Nora's E-Rhetoric Blog

Wednesday, May 04, 2005

Blogging and Online Communication

This blog is commenting on Stephen Downs’ article, “Educational Blogging.” First of all, for someone who claims to understand an online form of communication like blogging, the article was way too frikkin’ long to be on just one page. If I weren’t reading it for a class, I would not have read it all the way through. Just looking at the scroll bar on the right hand side of the page was discouraging – at one point I noticed I had been reading for 10 minutes and wasn’t even a quarter of the way down. If I were him, I would have broken it up into several shorter pages, with better differentiation between the different aspects of blogs he was addressing rather than just including all of his huge amounts of information in one page and no format.

Anyway, aside from the formatting of the page, there were some interesting points in the article. One thing I noticed was his assertion that “the definitions of blogging offered by bloggers, as opposed to those offered by external commentators, follow this theme. Blogging is something defined by format and process, not by content.” Throughout this part of the article, he seems to be saying that no matter whether you are an 15 year-old writing about your crushes at school or a 45 year-old writing about the war in Iraq, the essence of a blog is commentary. That commentary can be on your friends, someone else’s blog, political events, or just your own life.
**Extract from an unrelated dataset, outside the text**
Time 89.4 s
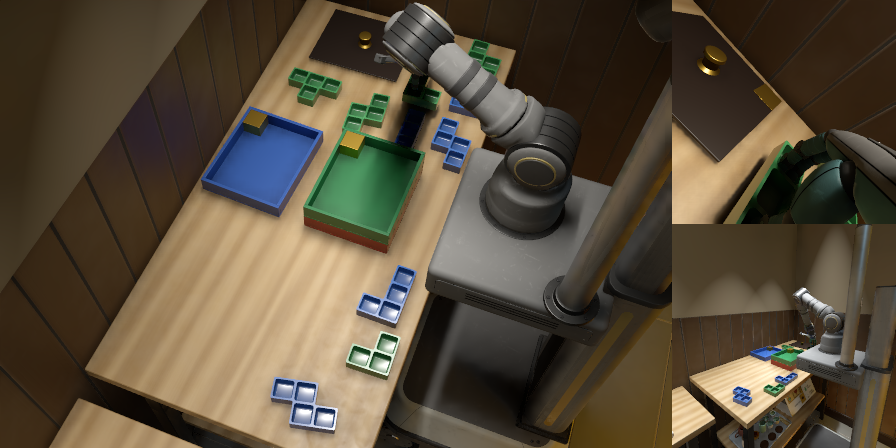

Later, he seems to confine this statement to say that blogging is only about response to reading what you’re interested in:

"Despite obvious appearances, blogging isn’t really about writing at all; that’s just the end point of the process, the outcome that occurs more or less naturally if everything else has been done right. Blogging is about, first, reading. But more important, it is about reading what is of interest to you: your culture, your community, your ideas. And it is about engaging with the content and with the authors of what you have read—reflecting, criticizing, questioning, reacting. If a student has nothing to blog about, it is not because he or she has nothing to write about or has a boring life. It is because the student has not yet stretched out to the larger world, has not yet learned to meaningfully engage in a community."
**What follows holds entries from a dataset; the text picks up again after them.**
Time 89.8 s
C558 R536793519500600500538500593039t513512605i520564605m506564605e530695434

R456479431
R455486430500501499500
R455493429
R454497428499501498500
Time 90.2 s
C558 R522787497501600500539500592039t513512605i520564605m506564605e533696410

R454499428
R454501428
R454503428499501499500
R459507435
This really narrows his earlier definition. Now he is saying blogging is about reading something and responding, creating an engaged community of bloggers. I wouldn’t necessarily agree. What about people who are just keeping online journals? Those are blogs, too, even if they are responding to nothing but the author’s own life. You don’t have to read blogs to write blogs. You don’t have to read anything to write blogs. I think that blogs can be just as much about writing and expressing as they can be about commenting. Most of these articles that we’ve read which have attempted to define blogs just seem to narrow down the possibilities – blogs can be any number of things and it seems like the more people try to put their finger on the “essence” of blogging, the more they sound like they’re spewing a lot of bs.